研修生を指導する小出さん。ご自身も40年以上のキャリアをもつ生産者です。
研修生を指導する小出さん。ご自身も40年以上のキャリアをもつ生産者です。

 同校ではHPや大分県主催の新規就農セミナーを活用して、県内外から研修生を募集しています。研修生は、2年間の同農場での実践的な研修や、各種勉強会への参加により栽培技術と経営知識を習得し、卒業後はJA竹田事業部のトマト部会(部会員 82 名)に加入して就農します。
 同校の特徴の一つは、研修生に『雇用型方式』により技術を習得させる方法を取り入れていることです。同校設立以来の代表理事で指導者の小出美紀夫さんのお話では、その理由は、「雇用し、一定の給与を支給することで、生活面の不安を軽減し、研修生が安心して栽培技術の習得に集中することの出来る環境づくり」にあります。同校では、より実践的な研修を重視しており、特に研修2年目は、各人に担当ほ場を割り当て、は種から収穫まで全ての作業に責任を持って行う方式をとっています。また、卒業後の農地の確保や設備資金の調達も、地域の関係者や関係機関・団体がアドバイスやアフターケアを行う体制が整備されています。
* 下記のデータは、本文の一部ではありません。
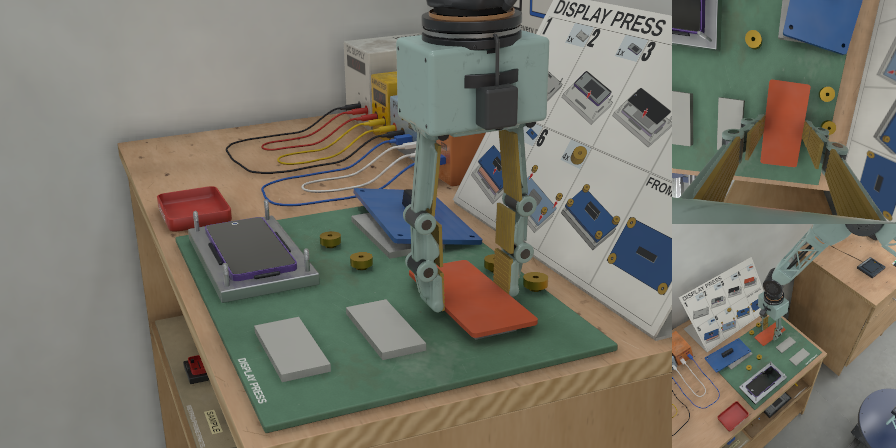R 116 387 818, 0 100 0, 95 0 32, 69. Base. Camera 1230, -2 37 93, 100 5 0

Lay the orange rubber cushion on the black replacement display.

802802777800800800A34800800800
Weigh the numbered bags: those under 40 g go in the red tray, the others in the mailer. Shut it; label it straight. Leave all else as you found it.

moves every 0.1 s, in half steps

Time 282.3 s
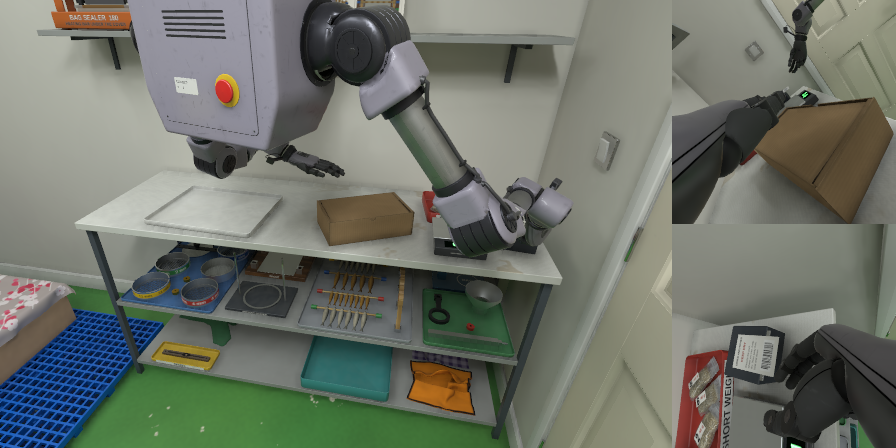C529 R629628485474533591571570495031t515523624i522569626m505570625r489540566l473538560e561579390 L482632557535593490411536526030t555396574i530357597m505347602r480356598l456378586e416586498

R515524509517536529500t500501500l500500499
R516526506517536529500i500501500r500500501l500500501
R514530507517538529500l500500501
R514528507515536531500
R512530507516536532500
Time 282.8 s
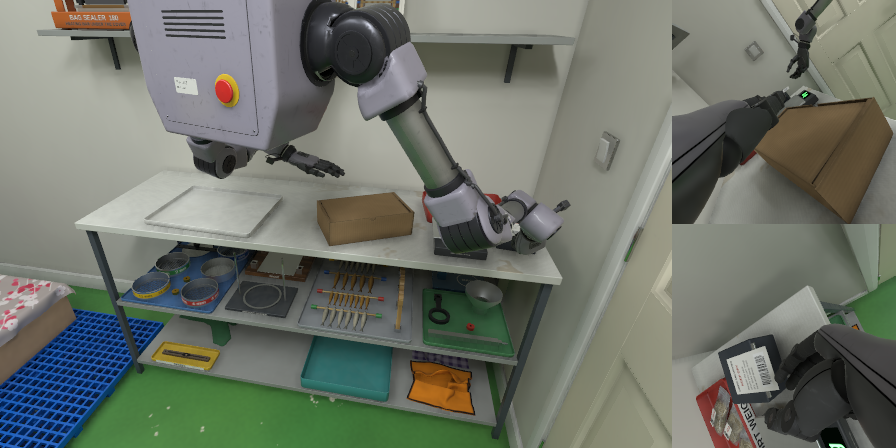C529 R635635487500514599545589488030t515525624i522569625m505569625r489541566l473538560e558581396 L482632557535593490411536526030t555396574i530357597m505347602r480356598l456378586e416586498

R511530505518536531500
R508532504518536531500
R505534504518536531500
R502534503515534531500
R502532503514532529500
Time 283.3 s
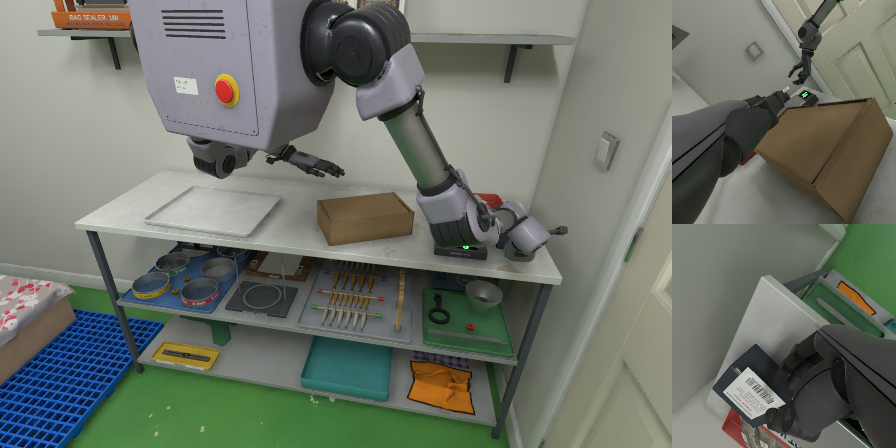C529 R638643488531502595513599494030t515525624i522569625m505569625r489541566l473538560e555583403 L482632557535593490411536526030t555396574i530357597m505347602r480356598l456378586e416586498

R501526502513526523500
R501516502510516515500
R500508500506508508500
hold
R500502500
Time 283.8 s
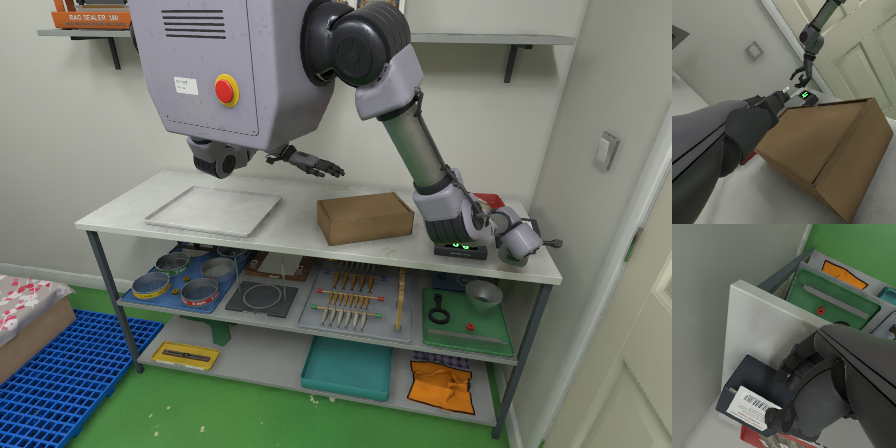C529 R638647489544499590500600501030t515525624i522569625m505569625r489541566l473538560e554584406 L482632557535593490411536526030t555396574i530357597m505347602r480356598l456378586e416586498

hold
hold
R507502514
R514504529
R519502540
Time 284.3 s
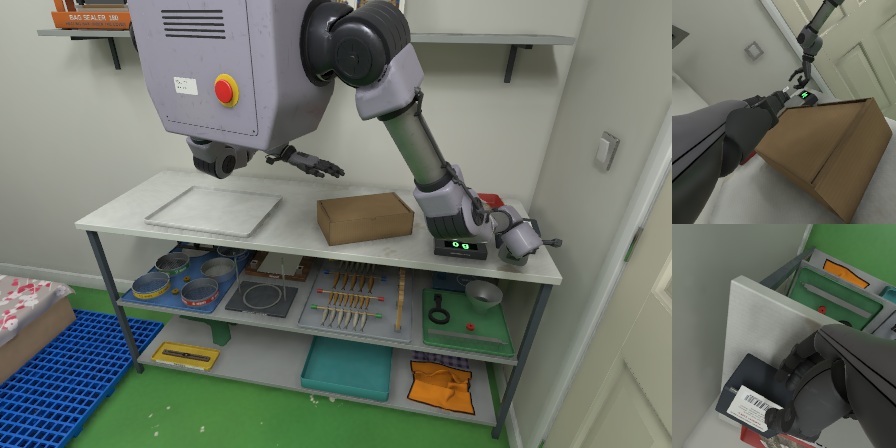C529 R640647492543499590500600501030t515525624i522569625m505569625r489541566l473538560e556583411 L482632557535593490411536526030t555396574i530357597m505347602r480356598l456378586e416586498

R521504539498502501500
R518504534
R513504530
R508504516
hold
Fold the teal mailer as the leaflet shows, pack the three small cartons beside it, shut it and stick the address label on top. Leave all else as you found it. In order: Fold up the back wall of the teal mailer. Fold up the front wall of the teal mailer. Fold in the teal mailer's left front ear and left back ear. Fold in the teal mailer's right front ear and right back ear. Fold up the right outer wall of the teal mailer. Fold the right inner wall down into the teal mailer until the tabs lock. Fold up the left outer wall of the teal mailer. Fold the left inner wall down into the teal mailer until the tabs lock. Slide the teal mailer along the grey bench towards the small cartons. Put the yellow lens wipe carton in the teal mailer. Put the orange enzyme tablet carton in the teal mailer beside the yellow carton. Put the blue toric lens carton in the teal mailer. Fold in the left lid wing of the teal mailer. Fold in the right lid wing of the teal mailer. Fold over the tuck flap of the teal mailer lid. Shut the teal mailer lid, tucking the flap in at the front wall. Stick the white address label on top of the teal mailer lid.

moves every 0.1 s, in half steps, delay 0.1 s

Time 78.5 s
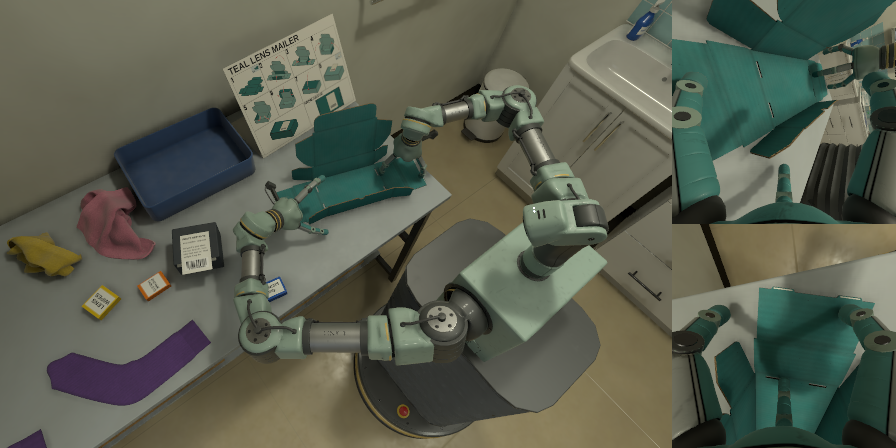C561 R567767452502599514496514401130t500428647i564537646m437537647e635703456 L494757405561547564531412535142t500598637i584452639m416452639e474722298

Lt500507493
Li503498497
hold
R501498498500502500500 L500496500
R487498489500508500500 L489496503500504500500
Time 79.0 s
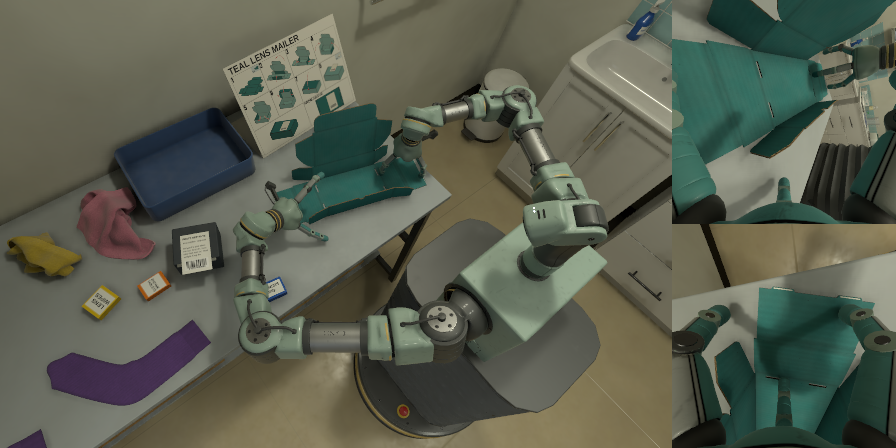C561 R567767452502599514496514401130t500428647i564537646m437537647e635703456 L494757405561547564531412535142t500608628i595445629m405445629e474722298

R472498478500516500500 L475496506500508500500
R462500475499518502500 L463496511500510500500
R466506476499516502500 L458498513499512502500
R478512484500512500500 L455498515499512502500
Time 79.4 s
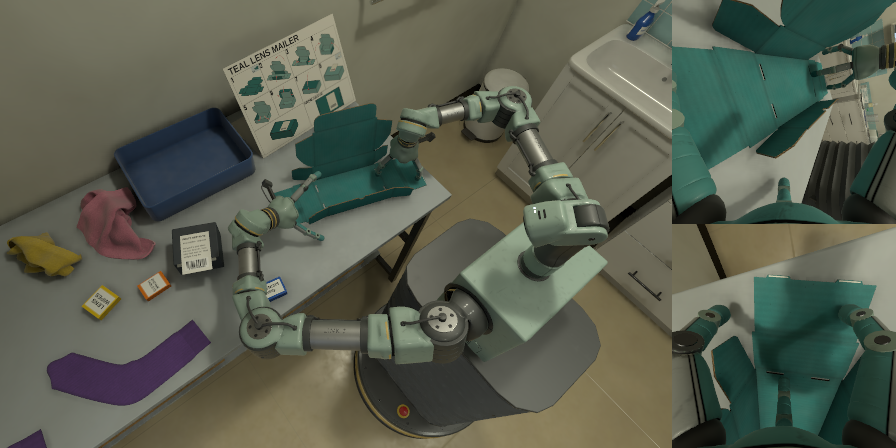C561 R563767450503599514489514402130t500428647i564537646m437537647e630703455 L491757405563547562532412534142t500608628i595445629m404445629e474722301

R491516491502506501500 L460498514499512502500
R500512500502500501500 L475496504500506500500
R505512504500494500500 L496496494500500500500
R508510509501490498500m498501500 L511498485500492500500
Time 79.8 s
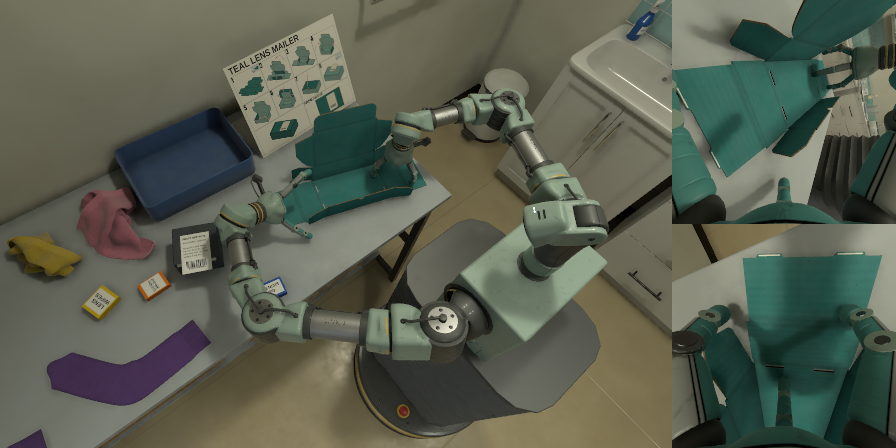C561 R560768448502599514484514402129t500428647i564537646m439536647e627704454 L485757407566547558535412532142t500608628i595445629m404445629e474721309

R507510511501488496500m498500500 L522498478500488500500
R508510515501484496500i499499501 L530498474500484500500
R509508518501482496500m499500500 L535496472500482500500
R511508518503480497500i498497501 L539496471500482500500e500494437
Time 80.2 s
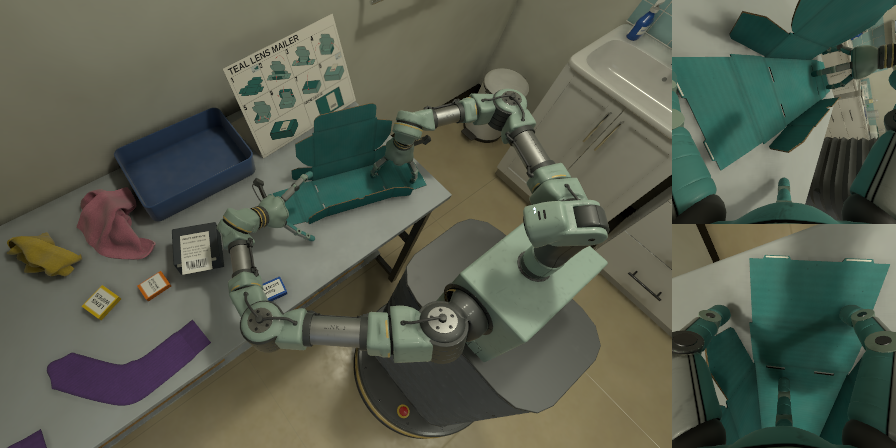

中でも、産地で指折りの高い栽培技術力をもつ小出さんは、研修中はもとより、卒業後も、自らの農業経営の傍らで精力的にアドバイスされるため、昨年度は全ての卒業生(4経営体6名)が部会トップ 10 の生産実績という快挙を成し遂げました。

◆脱サラしてトマト生産者へ

第二期生の松下さん。トマトの品種は「みそら」。ほぼ全量を農協に出荷します。
第二期生の松下さん。トマトの品種は「みそら」。ほぼ全量を農協に出荷します。

 第2期生で平成 24 年に研修生となった松下さんは、日々変化を感じながら命を育てる農業に魅了され、会社を辞めて入学されました。「従業員として雇用されることが、『とまと学校』を選んだ理由の一つ。栽培技術を習得しながら給料も支給されるのでとても助かりました。」と話されていました。現在はとまと学校の目の前に建てた 30 aのほ場で、栽培を行っています。

◆日々の仕事に信念をもって

小出さんと、現在研修中の三期生
小出さんと、現在研修中の三期生

 就農1年目は、日照不足による花落ちや追肥用機器の故障などの問題が数多く発生し、その都度、小出さんに相談しながら対策を考え、時には、深夜にヘッドライトをつけて機器の修理も行いました。
 それでも松下さんは、「畑に足跡をつけた分だけトマトも応えてくれる」という小出さんの信念を信じて取り組んだ結果、昨年は卒業生の中でトマトの単収が1 位の好成績を挙げました。「たくさんの苦労があったので、単収1位に驚きましたが、これからも毎日の作業を丁寧に着実に頑張りたいです」と抱負を語られていました。

◆とまと学校がもたらした産地の活性化

 学校設立から既に6名が卒業して就農し、さらに5名が研修に励んでいます。卒業生の中には、「夢高原とまと」という農事組合法人を立ち上げた方も現れています。
 同校の運営を協力・支援する県や市役所の担当者からは、「若くて技術力のある新規就農者が増え、産地が活性化している」という声が聞かれます。
 今後は、学校運営で培われたノウハウが活かされて、新規就農者が着実に増加し、産地が活性化していくことが期待されます。